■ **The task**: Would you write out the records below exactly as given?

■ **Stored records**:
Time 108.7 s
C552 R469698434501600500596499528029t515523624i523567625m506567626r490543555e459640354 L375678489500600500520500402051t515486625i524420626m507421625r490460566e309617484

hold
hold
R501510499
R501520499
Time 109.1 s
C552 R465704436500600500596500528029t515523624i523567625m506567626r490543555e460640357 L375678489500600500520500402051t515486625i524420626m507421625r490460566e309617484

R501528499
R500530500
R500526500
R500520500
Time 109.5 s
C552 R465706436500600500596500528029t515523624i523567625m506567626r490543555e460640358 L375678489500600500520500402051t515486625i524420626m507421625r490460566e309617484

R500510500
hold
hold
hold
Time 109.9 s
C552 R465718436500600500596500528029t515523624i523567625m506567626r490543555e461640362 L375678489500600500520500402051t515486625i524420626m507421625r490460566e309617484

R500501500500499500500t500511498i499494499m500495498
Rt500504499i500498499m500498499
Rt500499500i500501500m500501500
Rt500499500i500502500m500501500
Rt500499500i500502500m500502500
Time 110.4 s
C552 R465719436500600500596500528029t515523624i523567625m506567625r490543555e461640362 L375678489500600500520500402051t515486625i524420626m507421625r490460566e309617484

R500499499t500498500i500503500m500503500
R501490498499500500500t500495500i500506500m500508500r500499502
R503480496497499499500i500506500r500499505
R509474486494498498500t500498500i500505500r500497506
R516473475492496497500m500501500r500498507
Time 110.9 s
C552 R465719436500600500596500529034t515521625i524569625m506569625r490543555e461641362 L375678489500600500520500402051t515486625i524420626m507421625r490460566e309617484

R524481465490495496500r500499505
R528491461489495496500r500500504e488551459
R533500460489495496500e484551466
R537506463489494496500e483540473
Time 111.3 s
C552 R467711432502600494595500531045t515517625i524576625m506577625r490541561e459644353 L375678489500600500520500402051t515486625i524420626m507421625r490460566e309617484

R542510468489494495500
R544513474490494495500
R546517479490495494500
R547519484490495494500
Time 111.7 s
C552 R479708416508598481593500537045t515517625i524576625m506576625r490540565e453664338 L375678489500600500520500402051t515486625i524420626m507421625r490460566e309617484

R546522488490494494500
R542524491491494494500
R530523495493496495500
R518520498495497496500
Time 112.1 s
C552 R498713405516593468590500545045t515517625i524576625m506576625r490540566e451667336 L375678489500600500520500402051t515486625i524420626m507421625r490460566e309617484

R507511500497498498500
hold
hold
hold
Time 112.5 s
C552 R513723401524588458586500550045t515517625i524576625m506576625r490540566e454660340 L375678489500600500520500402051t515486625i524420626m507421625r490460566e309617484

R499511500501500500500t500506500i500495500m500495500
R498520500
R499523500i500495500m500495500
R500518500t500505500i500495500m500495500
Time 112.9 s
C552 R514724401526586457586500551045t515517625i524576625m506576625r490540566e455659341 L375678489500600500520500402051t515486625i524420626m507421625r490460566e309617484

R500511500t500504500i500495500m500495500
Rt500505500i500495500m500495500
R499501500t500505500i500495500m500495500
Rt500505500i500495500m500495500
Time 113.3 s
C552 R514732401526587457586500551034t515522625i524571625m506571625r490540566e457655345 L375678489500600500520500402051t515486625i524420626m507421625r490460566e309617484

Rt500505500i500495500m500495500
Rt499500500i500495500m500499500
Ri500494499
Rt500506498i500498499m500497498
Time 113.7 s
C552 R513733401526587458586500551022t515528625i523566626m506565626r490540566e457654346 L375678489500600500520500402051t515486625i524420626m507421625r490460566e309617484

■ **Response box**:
Time 108.7 s
C552 R469698434501600500596499528029t515523624i523567625m506567626r490543555e459640354 L375678489500600500520500402051t515486625i524420626m507421625r490460566e309617484

hold
hold
R501510499
R501520499
Time 109.1 s
C552 R465704436500600500596500528029t515523624i523567625m506567626r490543555e460640357 L375678489500600500520500402051t515486625i524420626m507421625r490460566e309617484

R501528499
R500530500
R500526500
R500520500
Time 109.5 s
C552 R465706436500600500596500528029t515523624i523567625m506567626r490543555e460640358 L375678489500600500520500402051t515486625i524420626m507421625r490460566e309617484

R500510500
hold
hold
hold
Time 109.9 s
C552 R465718436500600500596500528029t515523624i523567625m506567626r490543555e461640362 L375678489500600500520500402051t515486625i524420626m507421625r490460566e309617484

R500501500500499500500t500511498i499494499m500495498
Rt500504499i500498499m500498499
Rt500499500i500501500m500501500
Rt500499500i500502500m500501500
Rt500499500i500502500m500502500
Time 110.4 s
C552 R465719436500600500596500528029t515523624i523567625m506567625r490543555e461640362 L375678489500600500520500402051t515486625i524420626m507421625r490460566e309617484

R500499499t500498500i500503500m500503500
R501490498499500500500t500495500i500506500m500508500r500499502
R503480496497499499500i500506500r500499505
R509474486494498498500t500498500i500505500r500497506
R516473475492496497500m500501500r500498507
Time 110.9 s
C552 R465719436500600500596500529034t515521625i524569625m506569625r490543555e461641362 L375678489500600500520500402051t515486625i524420626m507421625r490460566e309617484

R524481465490495496500r500499505
R528491461489495496500r500500504e488551459
R533500460489495496500e484551466
R537506463489494496500e483540473
Time 111.3 s
C552 R467711432502600494595500531045t515517625i524576625m506577625r490541561e459644353 L375678489500600500520500402051t515486625i524420626m507421625r490460566e309617484

R542510468489494495500
R544513474490494495500
R546517479490495494500
R547519484490495494500
Time 111.7 s
C552 R479708416508598481593500537045t515517625i524576625m506576625r490540565e453664338 L375678489500600500520500402051t515486625i524420626m507421625r490460566e309617484

R546522488490494494500
R542524491491494494500
R530523495493496495500
R518520498495497496500
Time 112.1 s
C552 R498713405516593468590500545045t515517625i524576625m506576625r490540566e451667336 L375678489500600500520500402051t515486625i524420626m507421625r490460566e309617484

R507511500497498498500
hold
hold
hold
Time 112.5 s
C552 R513723401524588458586500550045t515517625i524576625m506576625r490540566e454660340 L375678489500600500520500402051t515486625i524420626m507421625r490460566e309617484

R499511500501500500500t500506500i500495500m500495500
R498520500
R499523500i500495500m500495500
R500518500t500505500i500495500m500495500
Time 112.9 s
C552 R514724401526586457586500551045t515517625i524576625m506576625r490540566e455659341 L375678489500600500520500402051t515486625i524420626m507421625r490460566e309617484

R500511500t500504500i500495500m500495500
Rt500505500i500495500m500495500
R499501500t500505500i500495500m500495500
Rt500505500i500495500m500495500
Time 113.3 s
C552 R514732401526587457586500551034t515522625i524571625m506571625r490540566e457655345 L375678489500600500520500402051t515486625i524420626m507421625r490460566e309617484

Rt500505500i500495500m500495500
Rt499500500i500495500m500499500
Ri500494499
Rt500506498i500498499m500497498
Time 113.7 s
C552 R513733401526587458586500551022t515528625i523566626m506565626r490540566e457654346 L375678489500600500520500402051t515486625i524420626m507421625r490460566e309617484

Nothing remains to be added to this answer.